The liquidity ‘haves’ and ‘have nots’

Following on from Jim’s blog on Tuesday and yesterday’s extraordinary market events, I wanted to shine a light on the various actors in the collateral and liquidity markets and why we are in the eye of what I term as the liquidity ‘Haves and Have Nots’ storm.

The ‘Have Nots’

As Jim explained, pension funds are/have been servicing ever increasing margin calls driven by the extreme moves in real and nominal rates. They are on a hunt for liquidity (cash) to service these calls at the same time the liquidity (bid offer spread) of asset markets is extremely fragile. A sub layer to this dynamic is that pension funds are also a significant provider of gilts to the repo market (which they repo out to fund levered investments) and where we are now seeing some strain as these gilts are either withdrawn from repo programmes (to sell, as of yesterday to the BOE) or repo’d out to raise cash to fund said margin calls; see graph below showing the overall market value of available gilt collateral which has fallen sharply over recent days.

The timing could not be worse with quarter end looming, increasing demand for bank balance sheet from non-bank market participants and an ever increasing war chest of cash from the liquidity ‘Haves’ chasing collateral.

The ‘Haves’

However, it is also important to shine a light on the market participants that have significant war chests of liquidity in the form of cash and have, for various reasons, been holding this as a defensive strategy and or as part of a strategic asset allocation.
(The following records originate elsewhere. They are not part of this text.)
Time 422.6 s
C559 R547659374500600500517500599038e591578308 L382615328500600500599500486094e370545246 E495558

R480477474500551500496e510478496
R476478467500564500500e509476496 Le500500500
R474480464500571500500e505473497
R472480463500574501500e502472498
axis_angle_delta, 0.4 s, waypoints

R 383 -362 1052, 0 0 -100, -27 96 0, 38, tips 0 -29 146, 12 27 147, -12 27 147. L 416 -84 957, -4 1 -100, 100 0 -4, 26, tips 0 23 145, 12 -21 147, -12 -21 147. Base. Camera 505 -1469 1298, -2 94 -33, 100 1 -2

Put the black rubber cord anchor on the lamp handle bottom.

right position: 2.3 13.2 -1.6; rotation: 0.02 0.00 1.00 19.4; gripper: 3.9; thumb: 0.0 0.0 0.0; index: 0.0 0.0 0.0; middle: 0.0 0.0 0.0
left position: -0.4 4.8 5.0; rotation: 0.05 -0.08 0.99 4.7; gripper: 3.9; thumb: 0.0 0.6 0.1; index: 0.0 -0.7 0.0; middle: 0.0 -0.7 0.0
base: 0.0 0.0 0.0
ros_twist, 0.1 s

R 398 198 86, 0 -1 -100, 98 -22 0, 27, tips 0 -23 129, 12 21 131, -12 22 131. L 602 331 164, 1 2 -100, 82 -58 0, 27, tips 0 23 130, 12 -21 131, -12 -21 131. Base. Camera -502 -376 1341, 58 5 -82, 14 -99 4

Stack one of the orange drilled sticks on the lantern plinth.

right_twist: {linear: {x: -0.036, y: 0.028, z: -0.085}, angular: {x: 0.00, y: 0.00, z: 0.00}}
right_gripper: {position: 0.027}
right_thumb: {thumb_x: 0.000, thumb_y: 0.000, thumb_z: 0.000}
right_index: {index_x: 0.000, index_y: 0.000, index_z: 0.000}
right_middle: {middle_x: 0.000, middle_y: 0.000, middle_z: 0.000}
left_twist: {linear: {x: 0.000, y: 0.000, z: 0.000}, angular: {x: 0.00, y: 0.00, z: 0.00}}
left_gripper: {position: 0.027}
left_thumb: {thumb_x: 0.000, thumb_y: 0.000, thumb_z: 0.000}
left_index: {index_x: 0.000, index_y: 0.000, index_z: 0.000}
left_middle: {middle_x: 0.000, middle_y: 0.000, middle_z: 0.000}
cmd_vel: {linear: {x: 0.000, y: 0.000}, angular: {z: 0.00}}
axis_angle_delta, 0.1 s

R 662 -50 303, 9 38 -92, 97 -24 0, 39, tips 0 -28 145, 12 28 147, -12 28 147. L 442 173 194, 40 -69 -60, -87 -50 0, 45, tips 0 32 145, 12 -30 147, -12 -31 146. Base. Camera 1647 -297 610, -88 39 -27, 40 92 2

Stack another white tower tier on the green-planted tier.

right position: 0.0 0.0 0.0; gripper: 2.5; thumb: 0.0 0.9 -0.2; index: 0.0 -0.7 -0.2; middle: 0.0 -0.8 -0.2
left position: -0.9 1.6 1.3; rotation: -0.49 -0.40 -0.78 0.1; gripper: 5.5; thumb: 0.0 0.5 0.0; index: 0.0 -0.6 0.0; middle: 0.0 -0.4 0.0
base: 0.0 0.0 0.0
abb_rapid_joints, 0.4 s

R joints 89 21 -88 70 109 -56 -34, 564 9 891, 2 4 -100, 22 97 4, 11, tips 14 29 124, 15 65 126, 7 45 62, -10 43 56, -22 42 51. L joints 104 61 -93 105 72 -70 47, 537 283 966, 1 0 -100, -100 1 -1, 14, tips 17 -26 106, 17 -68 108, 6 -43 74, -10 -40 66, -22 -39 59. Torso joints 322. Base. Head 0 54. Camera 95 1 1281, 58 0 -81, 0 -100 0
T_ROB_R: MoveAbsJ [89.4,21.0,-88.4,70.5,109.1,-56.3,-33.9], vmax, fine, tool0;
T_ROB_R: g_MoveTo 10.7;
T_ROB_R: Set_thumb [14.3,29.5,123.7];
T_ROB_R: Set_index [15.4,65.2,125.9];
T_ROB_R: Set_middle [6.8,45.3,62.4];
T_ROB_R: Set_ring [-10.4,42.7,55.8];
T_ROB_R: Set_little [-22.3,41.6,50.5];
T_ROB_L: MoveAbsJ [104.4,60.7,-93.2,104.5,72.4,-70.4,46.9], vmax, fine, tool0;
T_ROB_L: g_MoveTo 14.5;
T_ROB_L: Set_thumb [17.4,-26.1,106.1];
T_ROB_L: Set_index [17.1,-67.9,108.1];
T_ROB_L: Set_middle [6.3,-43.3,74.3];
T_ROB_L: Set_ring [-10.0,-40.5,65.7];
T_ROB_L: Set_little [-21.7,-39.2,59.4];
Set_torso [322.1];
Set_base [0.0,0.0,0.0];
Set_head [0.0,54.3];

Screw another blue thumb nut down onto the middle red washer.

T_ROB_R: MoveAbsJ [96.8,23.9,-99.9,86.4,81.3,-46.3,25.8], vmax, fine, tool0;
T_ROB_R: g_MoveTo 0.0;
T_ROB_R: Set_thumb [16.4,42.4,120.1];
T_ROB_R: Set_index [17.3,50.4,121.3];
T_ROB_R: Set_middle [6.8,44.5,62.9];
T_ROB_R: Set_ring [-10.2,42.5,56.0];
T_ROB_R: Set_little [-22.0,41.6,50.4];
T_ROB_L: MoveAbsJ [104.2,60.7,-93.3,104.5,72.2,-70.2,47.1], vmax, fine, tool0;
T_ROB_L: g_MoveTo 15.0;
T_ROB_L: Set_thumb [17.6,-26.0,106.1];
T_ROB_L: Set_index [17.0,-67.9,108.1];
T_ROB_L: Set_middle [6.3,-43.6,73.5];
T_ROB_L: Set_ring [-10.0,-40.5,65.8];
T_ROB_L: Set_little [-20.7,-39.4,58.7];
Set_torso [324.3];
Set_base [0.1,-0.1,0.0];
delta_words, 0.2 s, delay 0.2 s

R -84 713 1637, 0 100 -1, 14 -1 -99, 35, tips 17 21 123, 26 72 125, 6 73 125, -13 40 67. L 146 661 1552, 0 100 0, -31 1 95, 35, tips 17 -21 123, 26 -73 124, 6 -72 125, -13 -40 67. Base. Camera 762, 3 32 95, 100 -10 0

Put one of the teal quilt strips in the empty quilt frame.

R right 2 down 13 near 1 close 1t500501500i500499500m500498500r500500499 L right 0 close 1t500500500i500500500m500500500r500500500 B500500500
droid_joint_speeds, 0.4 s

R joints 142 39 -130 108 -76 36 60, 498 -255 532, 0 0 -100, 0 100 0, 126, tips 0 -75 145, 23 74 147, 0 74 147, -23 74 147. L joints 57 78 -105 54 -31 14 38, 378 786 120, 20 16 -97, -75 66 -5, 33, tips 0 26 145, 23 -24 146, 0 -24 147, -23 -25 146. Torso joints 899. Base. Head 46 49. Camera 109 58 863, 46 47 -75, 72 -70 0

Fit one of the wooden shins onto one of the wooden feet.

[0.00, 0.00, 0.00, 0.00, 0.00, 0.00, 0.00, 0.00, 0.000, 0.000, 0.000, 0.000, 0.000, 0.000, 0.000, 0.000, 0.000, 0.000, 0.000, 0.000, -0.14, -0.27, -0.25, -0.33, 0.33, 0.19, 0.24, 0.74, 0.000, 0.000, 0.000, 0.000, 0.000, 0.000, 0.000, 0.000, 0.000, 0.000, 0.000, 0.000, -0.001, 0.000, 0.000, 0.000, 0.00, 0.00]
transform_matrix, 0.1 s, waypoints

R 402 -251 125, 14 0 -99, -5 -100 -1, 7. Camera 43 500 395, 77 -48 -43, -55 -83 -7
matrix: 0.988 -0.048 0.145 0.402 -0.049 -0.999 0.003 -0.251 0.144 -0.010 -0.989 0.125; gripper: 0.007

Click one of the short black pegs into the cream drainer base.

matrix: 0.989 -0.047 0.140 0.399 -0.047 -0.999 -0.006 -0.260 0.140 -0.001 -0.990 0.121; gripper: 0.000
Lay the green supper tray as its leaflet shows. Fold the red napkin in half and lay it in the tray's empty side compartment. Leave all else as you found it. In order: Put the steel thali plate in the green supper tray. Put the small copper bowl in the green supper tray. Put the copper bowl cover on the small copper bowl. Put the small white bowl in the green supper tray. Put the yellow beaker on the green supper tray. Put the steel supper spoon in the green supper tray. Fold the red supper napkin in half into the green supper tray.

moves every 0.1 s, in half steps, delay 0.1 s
This feels like a great position to be in right now and we have observed even more shoring up of cash buffers by these prudent cash managers over the past few days via shortening cash lending tenors, not extending term funding transactions and restricting liquid (collateral) assets such as gilts from lending programmes. Whilst unlike the pension fund example above they do not need to create liquidity (lucky them) this does need to be managed on a daily basis either via Money Market Funds (MMFs) or against repo collateral – again see the graph of decreasing gilt collateral. As we know, cash is also hoarded in MMFs and at the time of writing MMFs have shortened their Weighted Average Maturities (WAMs) in anticipation of redemptions (see the March 2020 Dash for Cash). We are watching this dynamic extremely closely.

In summary, there are very clear collateral strains for some sterling market participants and demarcation of the liquidity ‘Have and Have Nots’. The urgent question (with an unclear answer at the moment in my view) is whether this could spill over into a broader liquidity breakdown as the various actors seek to right-size or further shore up their defensive cash stocks during these unprecedented markets. One thing that goes without saying is that cash really is king at the moment.

The value of investments will fluctuate, which will cause prices to fall as well as rise and you may not get back the original amount you invested. Past performance is not a guide to future performance.